For another (similar) viewpoint concerning honest obituaries, see:

http://www.theguardian.com/commentisfree/2013/sep/16/obituaries-honesty

2 comments

  1. handselkoan

    Honest obits would be better, just don’t read the whole thing to the bereaved, necessarily. Dishonest ones may be the first step in aggrandizing those who don’t deserve it–and it may detract from a lesson the deceased would have wanted his or her family to learn, if possible, without making the same sorts of mistakes.

    Liked by 1 person

  2. Ryan

    I don’t honestly know how I feel about this, maybe it depends on the situation. I don’t like hearing how great a person was, especially when it is said of them that they have gone to be with the Lord and they obviously did not live their life this way. I believe that sends a very bad and damaging message, it isn’t helpful to the grieving (because burying something under lies never helps), and potentially harmful to those who may be living their lives the same way (well he was doing drugs right up to the end and now he’s at peace and happy, why should I stop?).

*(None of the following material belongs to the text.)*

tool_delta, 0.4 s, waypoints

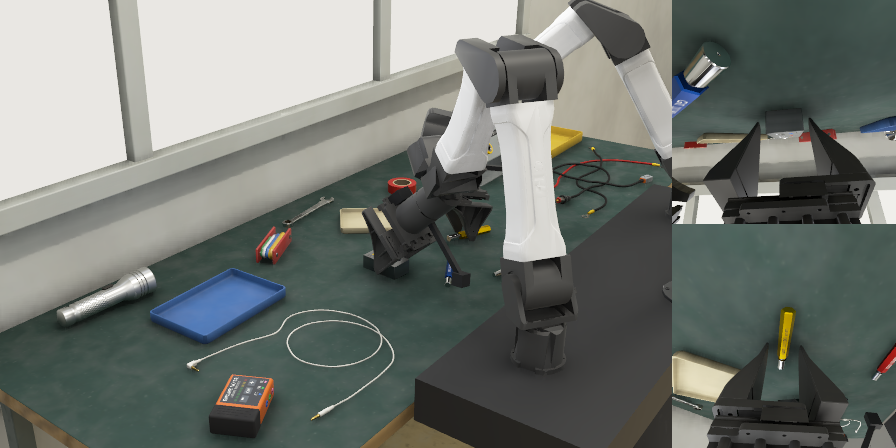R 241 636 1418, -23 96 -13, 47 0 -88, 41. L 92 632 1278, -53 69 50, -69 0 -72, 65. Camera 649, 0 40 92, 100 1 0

    I think the obituary could be a good place to spread a message, especially if the person died because of something harmful they were doing to themselves and there are people whom they knew that are doing the same and would read that and possibly turn from it. During a funeral is another good place we need to be a little more honest and not cover things under a false life the person didn’t really live.

    However, we should always leave the headstone for the truly enlightened words to live by anyway:
    “Here lies Byron Vickers, Second Fastest Draw in New Austin.”